La sfida del riuso adattivo
Molti edifici in Italia sono stati abbandonati a seguito di trasformazioni legislative, storiche e socioculturali che ne hanno determinato una rapida e improvvisa obsolescenza. È il caso degli ospedali psichiatrici, aboliti con la Legge Basaglia che nel 1978 riformò il sistema di cura per il disagio mentale, e dei numerosi sanatori che furono gradualmente dismessi, o convertiti in strutture sanitarie alternative, con il drastico calo dell’incidenza della tubercolosi polmonare. Un'altra interessante categoria è quella delle colonie estive, costruite durante il ventennio fascista per offrire soggiorni estivi organizzati a migliaia di bambini e chiuse nel dopoguerra a causa dell'elevato costo di gestione, delle nuove politiche sociali e del cambiamento nelle abitudini vacanziere degli italiani. Analogamente, la dismissione di impianti militari, derivata dalla smilitarizzazione di molte aree strategiche, lascia sul territorio ulteriori silenziose testimonianze di un’epoca ormai conclusa.

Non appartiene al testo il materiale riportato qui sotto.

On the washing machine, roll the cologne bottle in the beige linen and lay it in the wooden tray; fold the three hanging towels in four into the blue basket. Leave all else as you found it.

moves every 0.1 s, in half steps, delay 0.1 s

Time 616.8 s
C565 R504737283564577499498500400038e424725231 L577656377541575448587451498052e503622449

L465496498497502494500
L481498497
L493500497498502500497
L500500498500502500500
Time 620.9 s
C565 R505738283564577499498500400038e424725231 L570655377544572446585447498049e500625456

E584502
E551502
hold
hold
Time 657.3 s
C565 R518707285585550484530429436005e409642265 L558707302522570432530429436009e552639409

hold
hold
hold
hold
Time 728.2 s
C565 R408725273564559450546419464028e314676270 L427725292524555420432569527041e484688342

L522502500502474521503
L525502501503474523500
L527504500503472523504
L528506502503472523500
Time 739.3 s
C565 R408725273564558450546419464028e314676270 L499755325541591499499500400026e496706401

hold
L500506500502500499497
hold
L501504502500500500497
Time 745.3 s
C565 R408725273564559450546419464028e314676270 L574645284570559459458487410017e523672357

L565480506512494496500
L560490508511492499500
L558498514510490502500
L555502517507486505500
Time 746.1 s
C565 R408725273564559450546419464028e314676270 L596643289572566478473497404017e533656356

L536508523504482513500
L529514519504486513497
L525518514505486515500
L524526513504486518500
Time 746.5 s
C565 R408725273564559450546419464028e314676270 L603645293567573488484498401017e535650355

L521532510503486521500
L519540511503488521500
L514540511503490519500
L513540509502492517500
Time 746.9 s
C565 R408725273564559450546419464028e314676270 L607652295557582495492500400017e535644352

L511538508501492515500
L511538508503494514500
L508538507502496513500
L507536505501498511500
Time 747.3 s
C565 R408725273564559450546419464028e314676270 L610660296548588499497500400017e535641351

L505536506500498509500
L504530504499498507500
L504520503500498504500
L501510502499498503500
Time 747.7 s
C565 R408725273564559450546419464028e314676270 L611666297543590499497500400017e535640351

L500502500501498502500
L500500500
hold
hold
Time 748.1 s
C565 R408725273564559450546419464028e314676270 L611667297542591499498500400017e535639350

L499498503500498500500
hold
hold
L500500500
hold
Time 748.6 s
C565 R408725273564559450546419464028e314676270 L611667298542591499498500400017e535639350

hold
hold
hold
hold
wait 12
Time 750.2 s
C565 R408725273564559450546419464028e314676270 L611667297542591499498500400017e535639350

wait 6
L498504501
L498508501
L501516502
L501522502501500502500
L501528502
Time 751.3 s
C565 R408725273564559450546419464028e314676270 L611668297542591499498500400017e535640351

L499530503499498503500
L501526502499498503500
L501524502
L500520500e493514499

Per quanto il fascino dell’abbandono sia indiscutibile, è altrettanto importante, laddove possibile, ripensare il futuro delle strutture in disuso attraverso progetti mirati di riuso adattivo. Farlo significa affrontare una sfida che va ben oltre il semplice recupero architettonico: vuol dire riconoscere il valore della memoria collettiva e creare un dialogo tra passato e futuro. Immaginare nuove prospettive e destinazioni d’uso, capaci di rispettare la storia e valorizzare l’identità di questi luoghi, restituirebbe alle nostre città un patrimonio preziosissimo.